Cases began slowly appearing once again, and Rupert Blue was called back to San Francisco. This time, guided by recent discoveries that rats and their fleas spread Y. pestis to humans, rat cleanup was the primary goal, rather than quarantine. It was an enormous undertaking. More than 10 million pieces of rat bait were set, 350,000 rats trapped and killed, and 154,000 were tested for Y. pestis. The post-earthquake outbreak ended in mid-1908, tallying 160 cases and 78 deaths from around the city.  

But even as the city was celebrating its second victory against plague, cases started to appear outside of the city’s boundaries. Infected squirrels were found to the east, first in Contra Costa County, and then in Alameda County in 1909. By the middle of that year, plague was documented in rodents across 1,500 square miles of northern California. Blue wrote to his superiors in Washington, D.C. and requested an allocation of $1.50 per day to rent rifles and purchase ammunition, planning an all-out attack on the region’s squirrel population. He was denied for “sloppy form in making his request.” Eventually Rucker struck out with his own $9 rifle. Funds were eventually allocated for squirrel surveillance and elimination: $200,000 in 1912, $118,000 in 1913, and $133,000 in 1914, but as populations of squirrels declined and the percentage of those infected was lowered, the funds dried up.

A plea as late as 1941 in the American Journal of Public Health suggested that plague could still be exterminated by a “well organized and well sustained campaign throughout the entire plague area, adequately financed and probably covering a 5 year period,” at a cost of $2.5 million. By that time, plague had already spread out of California and was identified in North Dakota and Colorado.  The author, R.H. Creel, warned that “unless controlled, plague infection can be expected to extend to any city in the western states having a substantial rat population.” Like Blue’s and Rucker’s decades before him, his warnings went unheeded.

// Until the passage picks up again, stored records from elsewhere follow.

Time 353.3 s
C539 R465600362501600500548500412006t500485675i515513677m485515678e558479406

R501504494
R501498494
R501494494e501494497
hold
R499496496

In the end, the work done by multiple teams of trappers over the decades was for naught, and may have been too late even if adequate funds and personnel had been allocated. Like the marmot and gerbil in Asia, ground squirrels, chipmunks, and prairie dogs of the Western U.S. states are now reservoirs of this bacterium, which has spread the length of California, north into Oregon and Washington, and west to the Rocky Mountains.

In Colorado, the Centers for Disease Control and Prevention at Fort Collins carries out surveillance for Y. pestis in mammals and fleas, marking trails and camping areas that have high levels of plague. Still, campers, wildlife biologists, and people living in the country or anyone else with high probability of rodent contact are at risk for contracting the infection, and a few to a dozen do so each year.

Unlike people in the Middle Ages, we have antibiotics to treat plague. If caught early, a cure is likely and death is rare. However, this year for the first time we’ve seen plague diagnosed in Georgia and Michigan (both cases in travelers who had visited areas where plague is common), and previous cases have been diagnosed in Arizona, California, Colorado, New Mexico, and Oregon. While physicians in plague-endemic areas are on the lookout for the occasional plague case, others may not immediately think of this as a possible diagnosis—and if treatment is delayed, the risk of death increases.

 We missed our window to eradicate plague in the United States. By the time we realized rodents were infected and spreading the organism, the genie was out of the bottle, and the political will necessary to marshal an elimination campaign never materialized. Agencies passed the buck trying to eliminate the organism from California squirrels, but repeatedly backed off when cases in the animals decreased—never quite able to close the deal and get the infections down to zero. After the century when we sent a man to a moon and eradicated smallpox, plague still lingers in the U.S., its fighters outwitted by the triumvirate of the flea, the rat, and the bacterium.